Я думаю, рассказывать надо будет не столько о конкретных событиях, сколько о том, как в разное время у людей менялось самоощущение. От 70-х и первой половины 80-х годов в памяти осталось, что у тебя постоянно крадут время. Долгие часы надо было проводить в очередях за дефицитом: едой, одеждой, билетами на самолет или поезд, буквально за всем. Покупки к праздничному столу, например, к Новому году или дню рождения, начинали делать месяца за два. Постепенно в холодильнике к банке "зеленого горошка" добавлялась курица, по прозвищу "синяя птица", а к ним банка "шпротов" и бутылка шампанского. Фраза гостей: "В магазинах ничего нет, а у вас изобилие", звучала как изысканный комплимент хозяевам.

И еще, сначала в школе, а потом в институте приходилось самым бессмысленным образом проводить время, конспектируя труды основоположников научного коммунизма, изучать дисциплины от одних названий которых сводило скулы: "научный коммунизм", "политэкономия социализма" и прочее в этом же духе. Сдавать экзамены по этим дисциплинам было труднее всего, язык учебников был суровым языком плаката, смысла там было немного.

Тогда появилась пластинка с песнями Высоцкого к невинной, с идеологической точки зрения, сказке Кэрролла "Алиса в Стране чудес". Песенка "Об испорченном времени" с фразой "Плохо и тоскливо жить в безвременье", для многих звучало как откровенье.
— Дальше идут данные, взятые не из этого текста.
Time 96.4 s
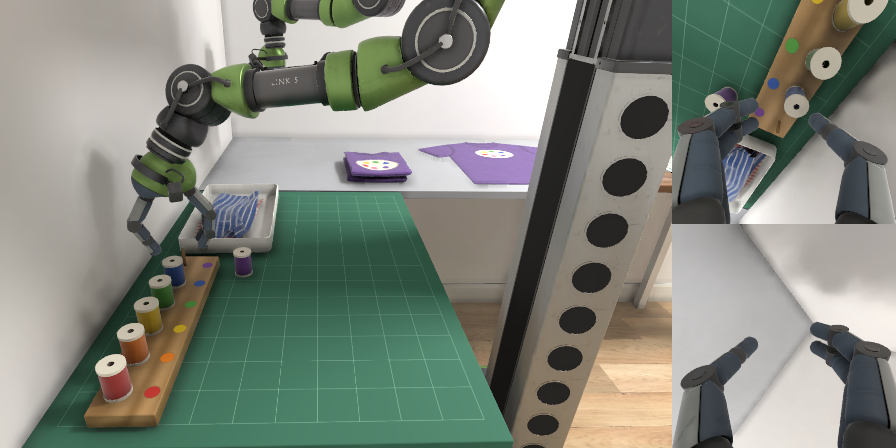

Казалось, так будет всегда...

И когда наступило время митингов, а потом баррикад августа 91-го года, пришло ощущение, что История творится на твоих глазах. В последний раз это ощущение, но уже окрашенное в мрачные тона, довелось испытать в октябре 93-го, когда мимо окон моего дома на улице Королева со стороны Останкинского телецентра с грохотом проносились снаряды.

Владимир Тольц:

Ответ Владимира Бабурина - московского редактора программы "Либерти лайв". 14-летний сын Володи живет в Штатах, а его отец в России уже сегодня задумывается над будущим историческим образованием своего будущего американского внука.

Владимир Бабурин:

Я хотел бы, на самом деле, чтобы не я, чтобы мой сын Женя рассказал ему один случай. Когда мой сын приезжал в Москву в прошлом году после довольно долгого перерыва, мы были у моего дяди, его дедушки. Он был такой боевой танкист, ордена, медали, он ему много всего рассказывал. И потом, когда Женька вернулся в Америку, был урок истории - "Вторая мировая война". Естественно, рассказывали кто в ней победил, он очень внимательно слушал, потом поднял руку и сказал: "Мисс, Вы знаете, Вы немножко не правы, потому что Вторую мировую войну выиграл мой дедушка".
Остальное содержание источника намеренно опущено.